Le thème biblique et de la Crucifixion commence avec Chagall et évolue vers des résultats symbolistes ou primitivistes qui apparaissent dans les œuvres des collections de Ca’ Pesaro présentées dans l’exposition. Le thème du sacré, si important dans la production de Chagall, réunit des artistes internationaux issus de traditions picturales très différentes. Les chefs-d’œuvre, restaurés pour l’occasion et enfin accessibles au public, du peintre français Georges Rouault, du Belge Frank Brangwyn, du Suédois Veikko Aaltona et du Hongrois István Csók, témoignant ainsi de la particularité des collections que la ville de Venise a créées pour la Galleria d’Arte Moderna en achetant, depuis les premières Biennales, des œuvres d’artistes internationaux exposées dans les Giardini.
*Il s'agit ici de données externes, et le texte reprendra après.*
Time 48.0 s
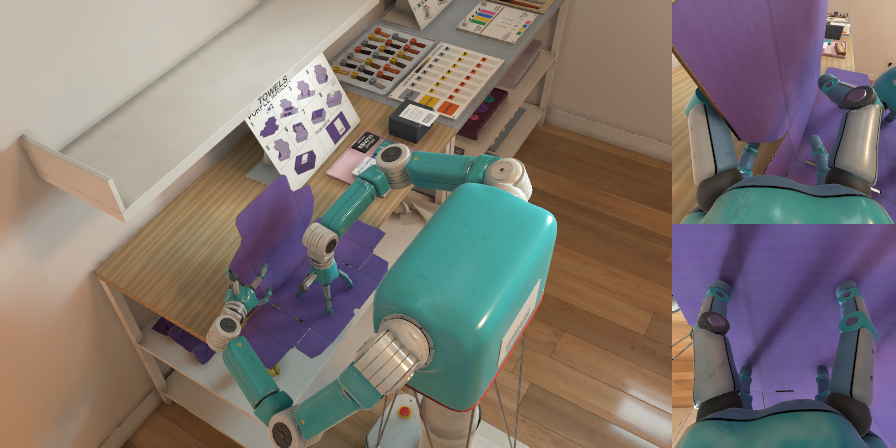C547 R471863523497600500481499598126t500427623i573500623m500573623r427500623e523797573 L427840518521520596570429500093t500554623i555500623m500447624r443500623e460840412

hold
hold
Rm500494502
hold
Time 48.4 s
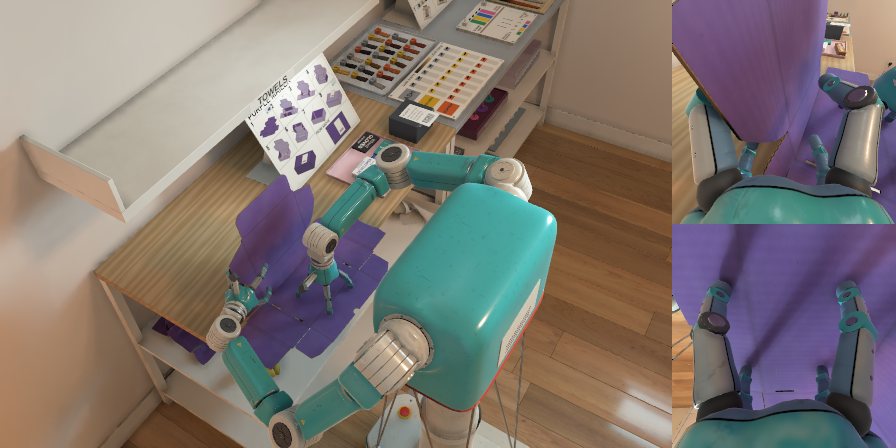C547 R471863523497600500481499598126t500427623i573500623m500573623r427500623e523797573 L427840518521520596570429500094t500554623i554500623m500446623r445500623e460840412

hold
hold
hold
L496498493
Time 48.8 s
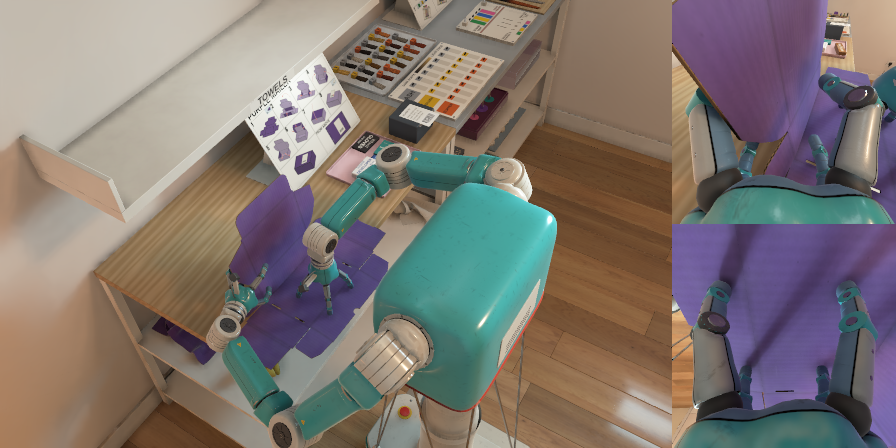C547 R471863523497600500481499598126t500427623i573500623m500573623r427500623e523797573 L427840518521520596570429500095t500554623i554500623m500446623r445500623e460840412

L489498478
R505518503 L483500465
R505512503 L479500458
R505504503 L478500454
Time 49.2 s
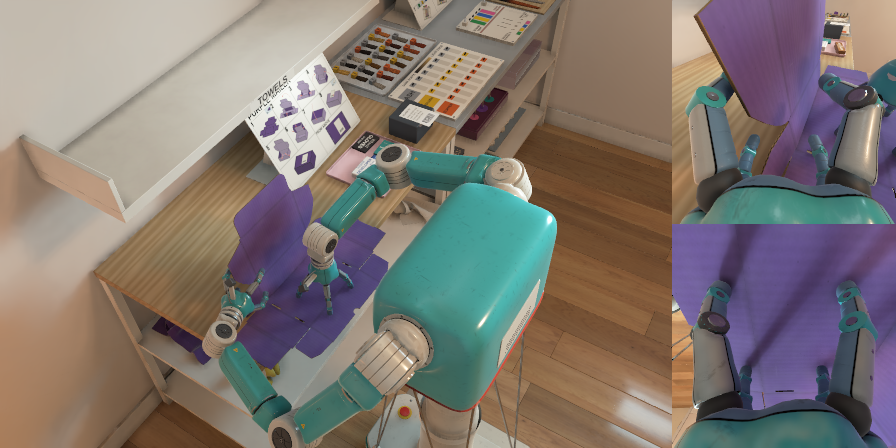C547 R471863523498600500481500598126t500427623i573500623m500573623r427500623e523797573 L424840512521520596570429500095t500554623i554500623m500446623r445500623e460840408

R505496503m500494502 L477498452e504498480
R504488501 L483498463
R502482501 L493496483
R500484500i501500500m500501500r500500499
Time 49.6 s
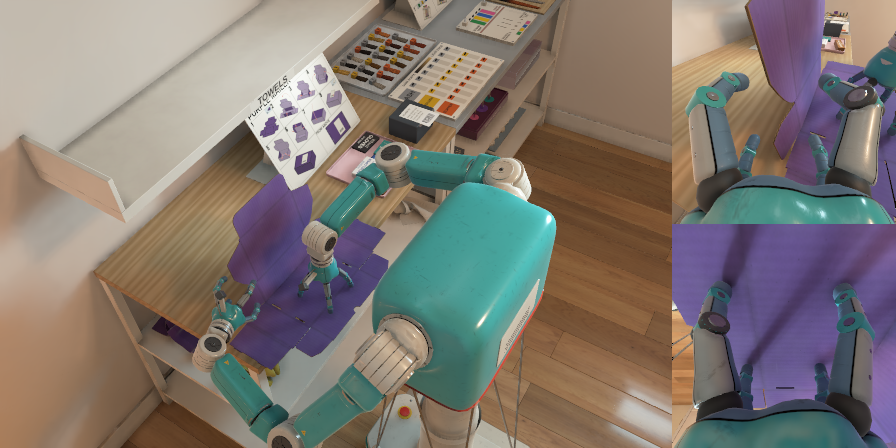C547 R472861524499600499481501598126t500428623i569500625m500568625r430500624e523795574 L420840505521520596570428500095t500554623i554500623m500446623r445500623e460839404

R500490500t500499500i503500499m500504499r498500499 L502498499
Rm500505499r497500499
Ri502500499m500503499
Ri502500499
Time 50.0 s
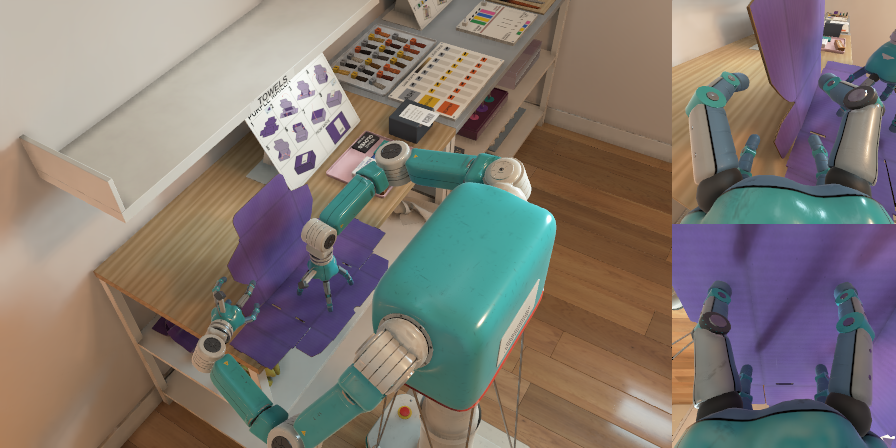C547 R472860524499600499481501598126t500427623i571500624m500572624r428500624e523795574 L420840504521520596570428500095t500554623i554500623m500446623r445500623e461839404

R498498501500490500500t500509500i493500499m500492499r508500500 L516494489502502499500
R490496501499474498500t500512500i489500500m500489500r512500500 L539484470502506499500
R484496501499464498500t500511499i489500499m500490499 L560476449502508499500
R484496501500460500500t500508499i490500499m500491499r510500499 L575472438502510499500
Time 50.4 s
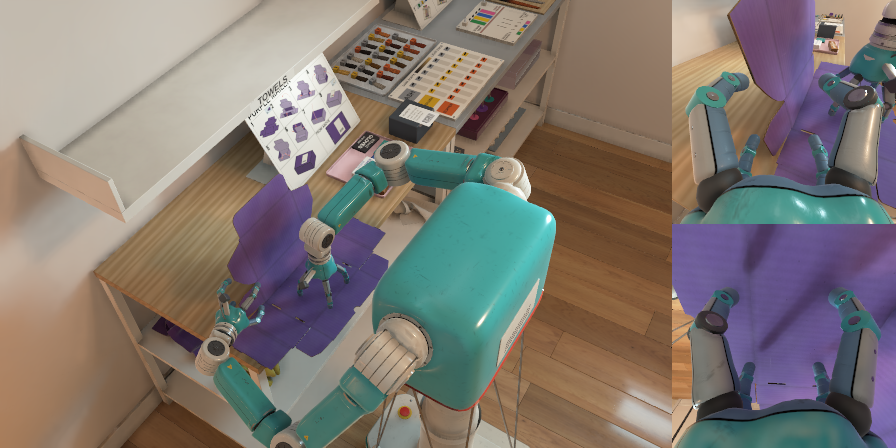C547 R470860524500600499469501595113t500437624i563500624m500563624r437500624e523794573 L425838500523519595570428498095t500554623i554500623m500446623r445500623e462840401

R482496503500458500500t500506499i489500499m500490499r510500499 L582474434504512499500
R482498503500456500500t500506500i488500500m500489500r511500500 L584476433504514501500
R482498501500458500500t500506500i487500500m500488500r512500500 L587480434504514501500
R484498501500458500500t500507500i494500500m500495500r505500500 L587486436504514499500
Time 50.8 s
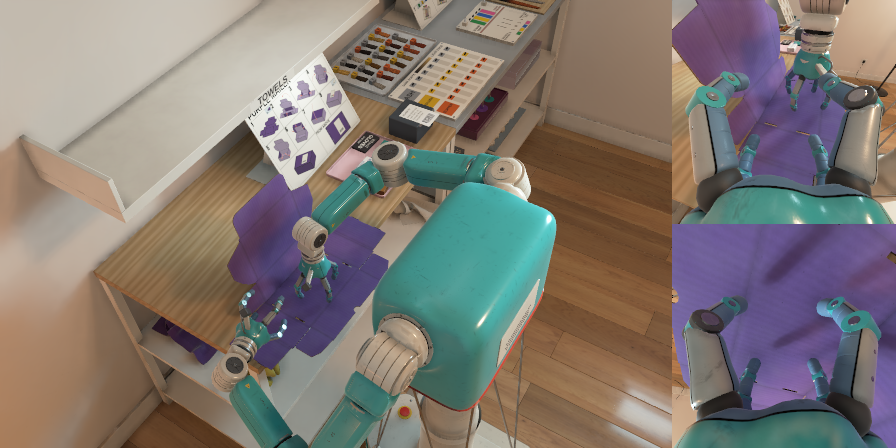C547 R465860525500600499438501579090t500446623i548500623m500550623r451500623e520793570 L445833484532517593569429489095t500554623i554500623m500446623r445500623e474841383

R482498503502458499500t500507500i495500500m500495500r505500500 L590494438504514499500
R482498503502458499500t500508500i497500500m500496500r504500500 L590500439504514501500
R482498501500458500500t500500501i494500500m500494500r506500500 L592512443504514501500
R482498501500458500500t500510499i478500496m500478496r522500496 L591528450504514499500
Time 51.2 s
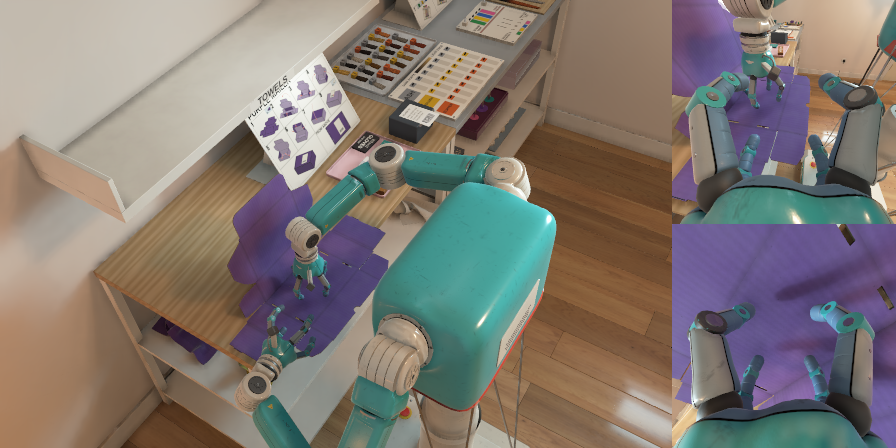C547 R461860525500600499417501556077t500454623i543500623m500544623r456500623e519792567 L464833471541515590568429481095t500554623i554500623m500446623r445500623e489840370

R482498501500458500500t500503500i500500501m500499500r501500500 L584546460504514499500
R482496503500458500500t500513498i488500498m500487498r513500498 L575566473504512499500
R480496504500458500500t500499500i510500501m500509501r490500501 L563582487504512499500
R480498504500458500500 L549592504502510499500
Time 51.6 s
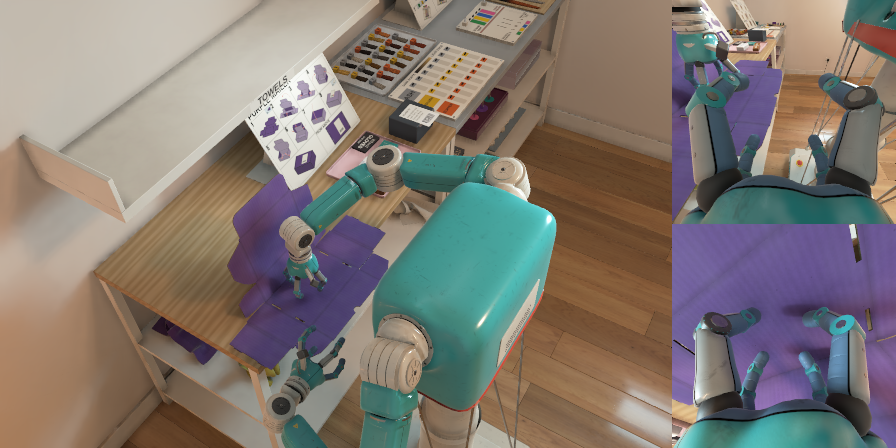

L’exposition se termine par une sixième section consacrée à la fantaisie illogique, instinctive et joyeuse du message que Chagall nous a laissé. La couleur des contes de fées commence par le projet graphique des Fables de La Fontaine créé par Chagall dans les années 1920, et se colore des visions fantastiques de George Grosz et des réflexions, entre contes de fées et mythes, de Félicien Rops, Frank Barwig et Mario De Maria. L’utopie et l’anti-modernité de la leçon de Chagall, exprimées dans la peinture et les œuvres graphiques, caractérisent également la seconde moitié du siècle en témoignant d’un onirisme sans précédent, comme dans la sculpture de Claudio Parmiggiani, la peinture de Corrado Balest et Carlo Hoellesch.

Pour plus d’informations, visitez le site de la Fondazione Musei Civici di Venezia.

Image : Marc Chagall, Vitebsk. Scène de village (vers 1930-1935 ; huile sur toile, 39 x 55,5 cm ; Vienne, Albertina, collection Batliner)

La couleur des rêves. Marc Chagall exposé à Mestre avec des chefs-d'œuvre de musées européens
La couleur des rêves. Marc Chagall exposé à Mestre avec des chefs-d'œuvre de musées européens


Avertissement : la traduction en anglais de l'article italien original a été réalisée à l'aide d'outils automatiques. Nous nous engageons à réviser tous les articles, mais nous ne garantissons pas l'absence totale d'inexactitudes dans la traduction dues au programme. Vous pouvez trouver l'original en cliquant sur le bouton ITA. Si vous trouvez une erreur,veuillez nous contacter.